Everything else after that was a blur.  We were pretty close to a couple of my mom's sisters so they showed up, we (eight year old brother, 10 month old brother, and me) stayed at one of their houses for some days, or maybe not, time doesn't work properly in these incidents.  People were in the hospital and there were a number of physical injuries from the people who were in the accident.  It was terrible, to say the least.

There's more to the story, but I can't coherently tell it.  But I can say that death has a sting for those who live through it.  Even now, I may feel fully healed from the horrendous event, I feel no grief, I am not mourning, but I will never forget how Death can rip apart your insides and make you think you will never stop bleeding.

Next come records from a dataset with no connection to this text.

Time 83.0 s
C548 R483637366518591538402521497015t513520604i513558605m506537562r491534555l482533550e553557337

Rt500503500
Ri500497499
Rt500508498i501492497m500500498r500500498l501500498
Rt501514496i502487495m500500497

But you will.  I have stopped bleeding.  Death does have a strong sting, but it won't always be there; there'll come a time when the swelling has gone down and the poison has drained and all that's left is a tiny puncture scar.  Call it a battle wound.

Comments

  1. Thanks for sharing the whole story! I don't have anything profound to say, but I just wanted to let you know that I appreciate hearing/reading the story of what happened. And I like you a lot, too!